La culpa de los papás en tiempos de Covid-19

Durante estos días he recibido cientos de preguntas, videos y comentarios de mamás y papás angustiados por su rol en la educación a distancia de sus hijos. Me tiene impresionada la cantidad de papás que están buscando la perfección y, en este camino, no saben cómo reaccionar con sus niños, qué exigirles, qué tolerarles y cómo comportarse.

Quiero partir diciéndoles a ustedes, papás que lo están haciendo bien. Créanme que proteger a sus hijos y enseñarles a proteger a los demás es una gran labor y aprendizaje durante este tiempo.

Recuerden que no existen libros, investigaciones ni manuales que nos explicaran -antes de esta pandemia- cómo era mejor actuar, ni cuáles eran las reglas a seguir sobre cómo ser un mejor papá o mamá en esta situación.

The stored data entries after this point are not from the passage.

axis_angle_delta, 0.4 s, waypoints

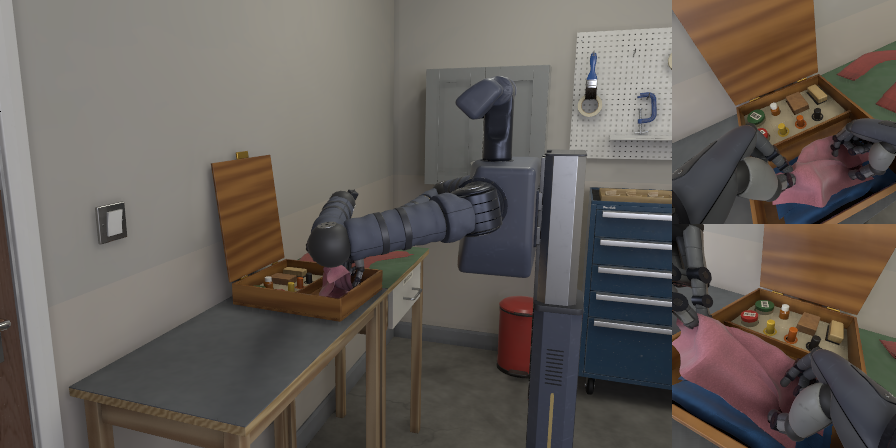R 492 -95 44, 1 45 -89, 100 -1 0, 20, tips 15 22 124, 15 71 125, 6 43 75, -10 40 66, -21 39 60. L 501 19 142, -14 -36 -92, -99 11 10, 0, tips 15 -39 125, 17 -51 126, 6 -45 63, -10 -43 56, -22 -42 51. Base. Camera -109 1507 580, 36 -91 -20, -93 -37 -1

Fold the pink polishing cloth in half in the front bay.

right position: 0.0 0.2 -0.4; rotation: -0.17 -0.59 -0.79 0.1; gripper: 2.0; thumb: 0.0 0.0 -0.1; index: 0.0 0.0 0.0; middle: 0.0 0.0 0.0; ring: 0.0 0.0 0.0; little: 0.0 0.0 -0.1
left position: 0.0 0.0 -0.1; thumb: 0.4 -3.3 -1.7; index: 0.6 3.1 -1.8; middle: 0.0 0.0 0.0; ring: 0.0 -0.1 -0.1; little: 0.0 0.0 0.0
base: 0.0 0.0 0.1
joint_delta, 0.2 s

Entonces, lo primero a decir es: tranquilos, relájense. Si sus hijos pasan más tiempo del común frente a la tv o las pantallas, no va a pasar nada. No les sobre-exijan para que cumplan a rajatabla con los colegios a distancia ni se angustien pensando en cuántas clases perderán. ¿Por qué? Porque definitivamente no estamos en una situación normal. Vivimos en una época de incertidumbre, por lo que no solo nos afecta a los adultos, también a los más pequeños.

Si bien es importante que mantengan una rutina para poder dar cierta predictibilidad y sensación de control a los niños, la rutina no puede ser la misma que si no estuviésemos en esta crisis de salud mundial.

En segundo lugar: apóyense en las actividades y en aquello que su familia disfrute. Ahora lo importante no es que los niños tengan las mejores notas, sino que logren mantener su salud mental y sus emociones equilibradas para estar bien hoy, mañana, esta semana y las que vendrán. Ayudémoslos realizando actividades que los mantengan motivados y alegres.

En tercer lugar, creo que es importante decirles que el cómo viva yo como persona (además de mamá o papá) esta crisis, es cómo lo van a vivir nuestros niños. Recuerden que somos un ejemplo para ellos y cómo les transmitamos a ellos nuestra vivencia es cómo ellos van a percibir la realidad también.

Es una gran oportunidad para que sea una experiencia provechosa y de crecimiento. Luego de esto, podemos dar las bases a los pequeños para ser personas más seguras, solidarias, resilientes, fuertes, positivas y creativas. Es una excelente oportunidad para instalar hábitos nuevos, pero no a costa de nuestro bienestar mental como familia y como padres.

Finalmente, nuestros hijos podrán dar un nuevo significado a esta experiencia, luego que pasemos esta etapa. Así que, por ahora, date permiso, tranquilízate. ¡Deja la culpa de lado! Estás haciendo lo mejor posible y eso ya es bastante. Cuídate, empatiza contigo y date permiso. Eres buen padre ya con lo que haces y, créeme que, en el futuro, tu o tus hijos, te lo agradecerán.